At least he was being delicate about it. “I am bruised and miserable!” Regan said in a louder voice than she would have thought she’d have the energy to use. “I feel like I have been beaten black-and-blue. Crazy things happened in my house. The dreams, the sleepwalking, the dangling off the balcony, the face oozing out of my face… something got inside me, damn it, and it’s crazy and I don’t know what to do!”
“Well, you can keep ignoring it, because that’s clearly working for you,” Chris said sarcastically, before taking another drag on his cigarette. “Or you can deal with it. Kick this bitch out of your house.”
“And how exactly am I supposed to do that?” she asked in frustration. “I would love to have my life back to normal.

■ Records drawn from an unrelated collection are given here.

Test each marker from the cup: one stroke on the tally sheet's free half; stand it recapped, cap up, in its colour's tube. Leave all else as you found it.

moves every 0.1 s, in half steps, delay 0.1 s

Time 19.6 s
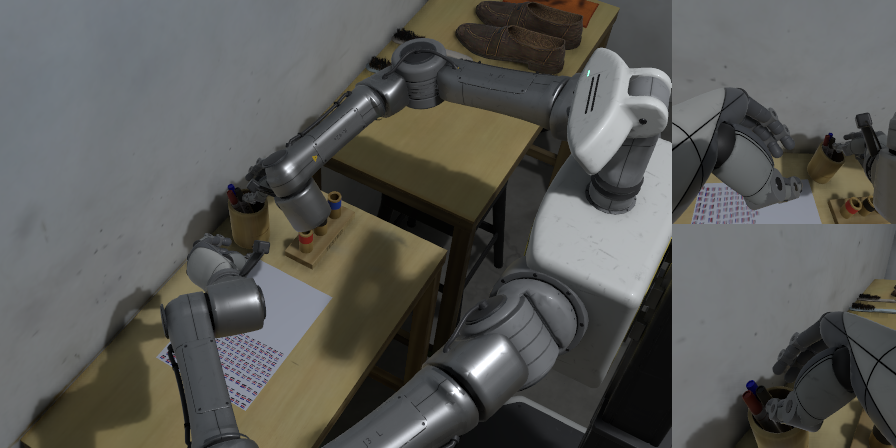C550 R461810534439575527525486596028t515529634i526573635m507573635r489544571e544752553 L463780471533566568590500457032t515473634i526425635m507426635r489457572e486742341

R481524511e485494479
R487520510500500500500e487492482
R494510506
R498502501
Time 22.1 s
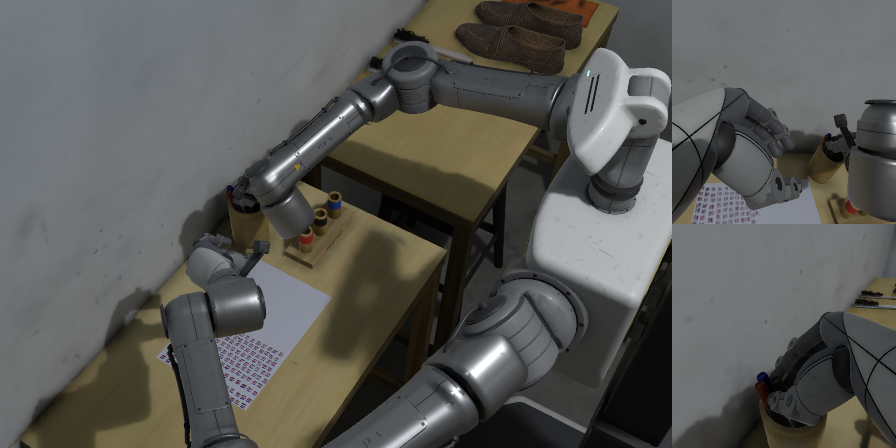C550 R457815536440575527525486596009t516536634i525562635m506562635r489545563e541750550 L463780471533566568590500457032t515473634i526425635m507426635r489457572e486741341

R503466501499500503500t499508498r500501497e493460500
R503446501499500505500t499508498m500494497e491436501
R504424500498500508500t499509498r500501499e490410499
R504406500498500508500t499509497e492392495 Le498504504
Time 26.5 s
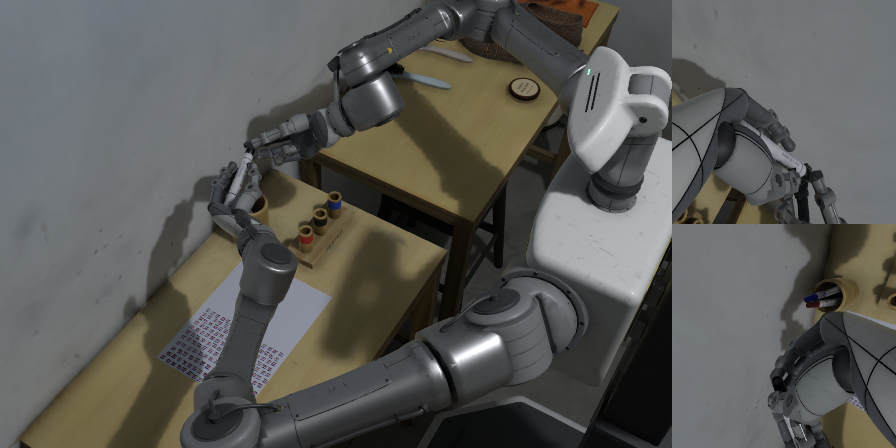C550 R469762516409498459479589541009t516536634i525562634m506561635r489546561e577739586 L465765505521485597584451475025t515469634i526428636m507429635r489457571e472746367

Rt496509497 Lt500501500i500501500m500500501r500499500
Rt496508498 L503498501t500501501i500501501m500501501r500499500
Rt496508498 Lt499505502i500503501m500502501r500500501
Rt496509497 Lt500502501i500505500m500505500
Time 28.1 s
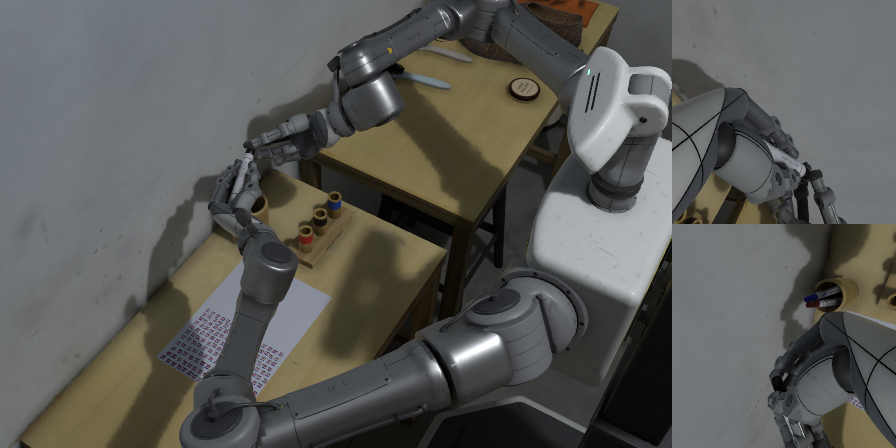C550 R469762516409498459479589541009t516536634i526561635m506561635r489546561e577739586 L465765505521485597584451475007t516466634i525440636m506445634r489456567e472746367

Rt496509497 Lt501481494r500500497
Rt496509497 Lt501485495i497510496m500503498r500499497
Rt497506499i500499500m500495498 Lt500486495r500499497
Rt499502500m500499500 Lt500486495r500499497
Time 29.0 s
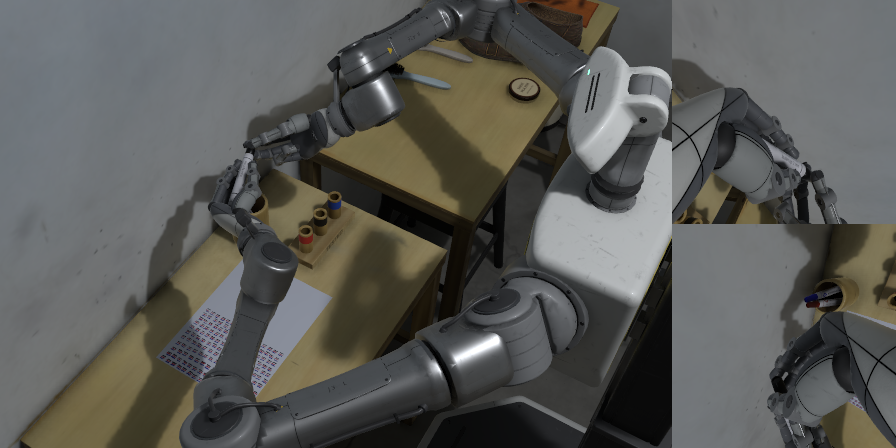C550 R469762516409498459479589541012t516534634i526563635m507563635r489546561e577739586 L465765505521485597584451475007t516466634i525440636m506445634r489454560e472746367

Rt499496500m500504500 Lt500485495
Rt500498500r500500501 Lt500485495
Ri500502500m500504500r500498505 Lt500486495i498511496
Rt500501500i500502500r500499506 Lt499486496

I would love to be able to live in the house I paid a boatload of money for.”
“Felix would know.”
“Fuck Felix.”
Chris’s eyebrows shot up. “Okay, then. Apparently whatever happened in that thirty minutes you were alone with him was not good.”
“No, it was not good.” It was crazy. Crazy. All of it just … crazy.
“So how about another voodoo practitioner? Or a priest? Or maybe you can just talk to Camille, and tell her it’s all good. That it’s time for her to pass on to the other side or whatever they say in that movie Poltergeist. Tell her to go toward the light.”
Regan knew Chris was just trying to help, that he was worried about her. She was worried about herself, too. But his well-meaning suggestions were just irritating her.
“I’m going for a walk. I’ll be back in a few minutes.” Then because she felt bad, she kissed Chris on the top of the head when she stood up. “Thank you, for everything.”
“Do you want company?” he asked, though he looked perfectly comfortable lazing back in his chair.
“No, I’m fine.” Regan walked through the well-decorated but cluttered house and out the front door. There was something claustrophobic to her about all the knickknacks and excess furniture Chris and Nelson collected, so different from her own style of decorating.
Or maybe it was her own thoughts that were claustrophic. Those weren’t so easily edited and streamlined as a living room.